THe was sure that Sabrina was somewhere, holding onto her pride tightly. The way he'd always held her.

She was sick of his lies, he was sure of it. She was sick of crying over him. She just wanted to end whatever game their relationship had become, because it only gave them both a lot of pain.

And nobody wanted pain. They all wanted to go straight to the happy feelings. They wanted smile and laughter at all times. They never wanted to deal with tears or sobs. They didn't realize that a rainbow was only possible when there was a little bit of rain first. Nobody could realize the wonder of the light without the dark. Puck's problem was that he always had pain.

"You know, no matter how strong a girl is, she does have her weak point at some time," A voice said from the entrance to his tent. He rolled over on his cot and faced Daphne. "But, sometimes, the solution to what they need is a hug," She told him. "Sabrina started smiling like nothing was wrong the second I entered the tent," Daphne explained as Puck raised an eyebrow, questioning why she was with him rather than her hurt sister. "And she thinks that nobody will realize that she's not okay, but I did. And you would too," She shrugged.

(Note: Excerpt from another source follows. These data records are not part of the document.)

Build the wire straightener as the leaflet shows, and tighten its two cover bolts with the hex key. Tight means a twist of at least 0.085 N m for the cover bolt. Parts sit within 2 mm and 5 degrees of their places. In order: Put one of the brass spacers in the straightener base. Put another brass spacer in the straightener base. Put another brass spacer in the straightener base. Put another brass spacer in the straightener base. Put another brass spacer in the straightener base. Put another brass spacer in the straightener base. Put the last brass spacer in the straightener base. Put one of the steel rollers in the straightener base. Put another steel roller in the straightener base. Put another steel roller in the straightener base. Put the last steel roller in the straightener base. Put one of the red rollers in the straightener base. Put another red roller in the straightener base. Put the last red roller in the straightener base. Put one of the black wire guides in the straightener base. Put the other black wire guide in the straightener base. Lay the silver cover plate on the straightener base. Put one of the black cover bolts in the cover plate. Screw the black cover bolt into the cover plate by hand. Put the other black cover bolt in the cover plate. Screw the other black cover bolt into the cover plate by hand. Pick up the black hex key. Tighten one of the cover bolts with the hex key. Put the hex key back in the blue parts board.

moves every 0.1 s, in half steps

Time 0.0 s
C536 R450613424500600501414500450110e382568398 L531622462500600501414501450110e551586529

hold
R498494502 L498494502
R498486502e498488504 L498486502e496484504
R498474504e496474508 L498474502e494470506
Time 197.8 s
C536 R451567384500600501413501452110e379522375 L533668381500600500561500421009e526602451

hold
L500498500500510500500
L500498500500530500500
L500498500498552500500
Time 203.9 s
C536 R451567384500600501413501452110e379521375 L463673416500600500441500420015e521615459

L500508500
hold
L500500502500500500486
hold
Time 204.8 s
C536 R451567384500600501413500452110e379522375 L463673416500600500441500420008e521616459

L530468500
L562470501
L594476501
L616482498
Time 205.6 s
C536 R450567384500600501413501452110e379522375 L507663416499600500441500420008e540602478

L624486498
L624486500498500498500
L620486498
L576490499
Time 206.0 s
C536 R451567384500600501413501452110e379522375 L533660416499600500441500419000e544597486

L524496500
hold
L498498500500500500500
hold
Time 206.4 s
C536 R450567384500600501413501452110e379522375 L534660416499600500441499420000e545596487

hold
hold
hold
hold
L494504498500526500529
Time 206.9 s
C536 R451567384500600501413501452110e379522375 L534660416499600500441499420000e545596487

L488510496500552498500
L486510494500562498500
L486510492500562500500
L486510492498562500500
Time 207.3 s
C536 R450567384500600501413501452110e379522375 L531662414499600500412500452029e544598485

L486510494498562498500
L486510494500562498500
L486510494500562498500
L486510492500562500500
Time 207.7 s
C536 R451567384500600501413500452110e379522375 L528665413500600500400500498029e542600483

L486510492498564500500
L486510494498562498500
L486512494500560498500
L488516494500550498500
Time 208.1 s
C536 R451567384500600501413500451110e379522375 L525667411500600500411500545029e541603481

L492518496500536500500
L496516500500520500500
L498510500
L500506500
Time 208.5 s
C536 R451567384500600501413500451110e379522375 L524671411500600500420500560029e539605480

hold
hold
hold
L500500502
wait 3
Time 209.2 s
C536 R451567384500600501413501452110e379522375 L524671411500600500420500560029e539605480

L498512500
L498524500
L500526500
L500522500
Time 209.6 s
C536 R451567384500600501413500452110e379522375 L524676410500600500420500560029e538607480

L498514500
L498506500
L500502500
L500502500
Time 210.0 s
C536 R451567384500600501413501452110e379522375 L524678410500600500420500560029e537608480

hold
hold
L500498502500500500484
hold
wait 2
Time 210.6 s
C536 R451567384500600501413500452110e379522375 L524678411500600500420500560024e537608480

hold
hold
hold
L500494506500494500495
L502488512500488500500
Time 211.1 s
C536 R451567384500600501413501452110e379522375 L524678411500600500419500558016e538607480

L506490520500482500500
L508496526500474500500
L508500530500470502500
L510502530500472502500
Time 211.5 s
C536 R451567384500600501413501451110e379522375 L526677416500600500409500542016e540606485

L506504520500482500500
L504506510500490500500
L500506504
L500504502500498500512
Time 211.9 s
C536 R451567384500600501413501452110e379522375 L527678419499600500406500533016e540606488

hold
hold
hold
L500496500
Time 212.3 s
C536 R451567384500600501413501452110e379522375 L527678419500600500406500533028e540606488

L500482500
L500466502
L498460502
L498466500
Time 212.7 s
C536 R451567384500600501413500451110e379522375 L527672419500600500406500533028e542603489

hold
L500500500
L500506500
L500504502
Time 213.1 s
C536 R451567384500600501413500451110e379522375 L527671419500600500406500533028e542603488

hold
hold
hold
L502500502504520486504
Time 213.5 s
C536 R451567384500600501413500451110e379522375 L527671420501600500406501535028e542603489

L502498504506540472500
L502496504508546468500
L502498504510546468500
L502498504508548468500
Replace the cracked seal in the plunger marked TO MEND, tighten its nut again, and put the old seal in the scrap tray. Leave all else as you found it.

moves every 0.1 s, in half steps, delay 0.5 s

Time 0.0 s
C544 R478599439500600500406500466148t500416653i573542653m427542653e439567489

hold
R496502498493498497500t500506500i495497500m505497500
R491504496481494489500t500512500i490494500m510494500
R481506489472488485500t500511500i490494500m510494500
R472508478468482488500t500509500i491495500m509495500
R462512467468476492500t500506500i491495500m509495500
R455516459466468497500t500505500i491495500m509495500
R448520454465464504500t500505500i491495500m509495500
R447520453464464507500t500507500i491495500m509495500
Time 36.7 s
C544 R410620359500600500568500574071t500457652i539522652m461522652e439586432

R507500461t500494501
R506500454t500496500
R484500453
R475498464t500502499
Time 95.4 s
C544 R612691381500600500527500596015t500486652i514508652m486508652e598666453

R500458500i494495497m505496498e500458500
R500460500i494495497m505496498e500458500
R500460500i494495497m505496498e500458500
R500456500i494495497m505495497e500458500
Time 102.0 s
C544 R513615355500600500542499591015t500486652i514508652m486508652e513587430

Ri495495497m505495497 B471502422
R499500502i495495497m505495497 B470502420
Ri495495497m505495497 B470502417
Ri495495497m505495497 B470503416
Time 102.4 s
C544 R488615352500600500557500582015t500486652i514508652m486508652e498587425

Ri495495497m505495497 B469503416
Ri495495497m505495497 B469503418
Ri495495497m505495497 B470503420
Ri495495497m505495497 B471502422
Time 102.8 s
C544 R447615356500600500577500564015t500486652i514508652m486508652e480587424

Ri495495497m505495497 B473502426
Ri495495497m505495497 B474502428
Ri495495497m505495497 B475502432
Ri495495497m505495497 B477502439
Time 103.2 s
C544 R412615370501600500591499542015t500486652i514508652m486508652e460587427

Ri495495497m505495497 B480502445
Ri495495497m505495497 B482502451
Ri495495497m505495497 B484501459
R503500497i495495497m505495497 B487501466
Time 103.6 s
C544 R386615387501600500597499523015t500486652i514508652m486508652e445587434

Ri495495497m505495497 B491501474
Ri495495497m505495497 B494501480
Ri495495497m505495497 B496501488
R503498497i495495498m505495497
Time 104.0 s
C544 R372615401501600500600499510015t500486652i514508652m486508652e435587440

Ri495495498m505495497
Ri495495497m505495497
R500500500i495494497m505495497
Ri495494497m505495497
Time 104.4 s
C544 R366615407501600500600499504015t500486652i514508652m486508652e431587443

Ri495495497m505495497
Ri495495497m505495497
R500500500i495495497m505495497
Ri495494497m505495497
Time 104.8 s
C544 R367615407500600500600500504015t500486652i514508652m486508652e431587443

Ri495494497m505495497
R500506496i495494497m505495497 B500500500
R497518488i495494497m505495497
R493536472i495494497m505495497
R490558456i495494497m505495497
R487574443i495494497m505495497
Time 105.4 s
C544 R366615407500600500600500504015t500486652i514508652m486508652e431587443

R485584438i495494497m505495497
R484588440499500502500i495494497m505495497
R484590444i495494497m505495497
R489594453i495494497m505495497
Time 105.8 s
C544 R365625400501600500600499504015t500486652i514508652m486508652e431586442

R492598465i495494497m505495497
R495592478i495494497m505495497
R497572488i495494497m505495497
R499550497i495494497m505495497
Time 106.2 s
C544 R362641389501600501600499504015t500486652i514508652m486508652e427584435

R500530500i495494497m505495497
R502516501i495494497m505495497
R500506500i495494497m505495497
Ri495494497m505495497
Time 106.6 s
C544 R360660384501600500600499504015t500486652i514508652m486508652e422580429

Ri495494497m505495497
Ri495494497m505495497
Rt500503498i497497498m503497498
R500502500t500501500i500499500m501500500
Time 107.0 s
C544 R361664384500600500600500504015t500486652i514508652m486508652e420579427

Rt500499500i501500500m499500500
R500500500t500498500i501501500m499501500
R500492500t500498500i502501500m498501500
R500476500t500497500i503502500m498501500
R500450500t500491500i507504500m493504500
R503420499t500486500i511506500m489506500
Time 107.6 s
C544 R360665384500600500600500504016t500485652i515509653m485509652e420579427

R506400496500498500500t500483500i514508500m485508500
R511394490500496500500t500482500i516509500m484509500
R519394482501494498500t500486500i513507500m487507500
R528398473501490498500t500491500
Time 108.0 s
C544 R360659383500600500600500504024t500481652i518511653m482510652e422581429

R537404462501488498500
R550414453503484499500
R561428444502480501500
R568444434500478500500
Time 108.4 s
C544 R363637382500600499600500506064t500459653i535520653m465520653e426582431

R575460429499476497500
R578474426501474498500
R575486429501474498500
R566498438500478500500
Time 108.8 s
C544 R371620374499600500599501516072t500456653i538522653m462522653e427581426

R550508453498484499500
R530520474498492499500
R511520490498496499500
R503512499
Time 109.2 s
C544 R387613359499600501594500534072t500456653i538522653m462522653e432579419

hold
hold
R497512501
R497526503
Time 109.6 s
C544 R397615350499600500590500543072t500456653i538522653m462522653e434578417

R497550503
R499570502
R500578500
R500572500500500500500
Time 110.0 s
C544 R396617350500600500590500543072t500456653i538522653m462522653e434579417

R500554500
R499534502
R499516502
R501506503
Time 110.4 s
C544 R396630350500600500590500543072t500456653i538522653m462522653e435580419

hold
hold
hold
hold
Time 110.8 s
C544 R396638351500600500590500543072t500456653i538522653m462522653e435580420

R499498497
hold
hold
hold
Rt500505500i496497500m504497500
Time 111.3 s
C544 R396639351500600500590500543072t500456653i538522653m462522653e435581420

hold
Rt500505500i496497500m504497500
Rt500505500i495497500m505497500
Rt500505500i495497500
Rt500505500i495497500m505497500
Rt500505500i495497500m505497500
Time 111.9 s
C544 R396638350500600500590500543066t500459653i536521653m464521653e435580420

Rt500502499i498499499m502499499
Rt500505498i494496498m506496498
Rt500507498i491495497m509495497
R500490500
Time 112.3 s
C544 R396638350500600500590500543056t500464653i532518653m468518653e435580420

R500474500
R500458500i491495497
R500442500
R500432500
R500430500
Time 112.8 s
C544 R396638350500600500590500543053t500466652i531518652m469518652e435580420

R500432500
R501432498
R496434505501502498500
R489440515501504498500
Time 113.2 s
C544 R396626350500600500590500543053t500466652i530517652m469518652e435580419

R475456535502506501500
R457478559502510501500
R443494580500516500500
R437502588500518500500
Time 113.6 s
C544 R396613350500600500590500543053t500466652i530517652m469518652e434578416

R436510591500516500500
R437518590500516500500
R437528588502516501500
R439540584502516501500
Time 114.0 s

"What am I supposed to do?" Puck asked. "She doesn't want to be with me, because she knows how it's going to end. She doesn't believe that I can change things and make it all work out for the two of us. She doesn't think I can do it, so she's saving herself the intense pain that will come later by ending things now, before we get anymore attached," Puck shrugged. "And we're going to have to deal with the pain of seeing each other every day and knowing we can't have one another, but we'll be able to deal with it one day, and she'll move on soon," He told her. "So there's nothing I can do to change things," He said.

"Prove to her that you can change everything," Daphne responded simply before turning to walk away.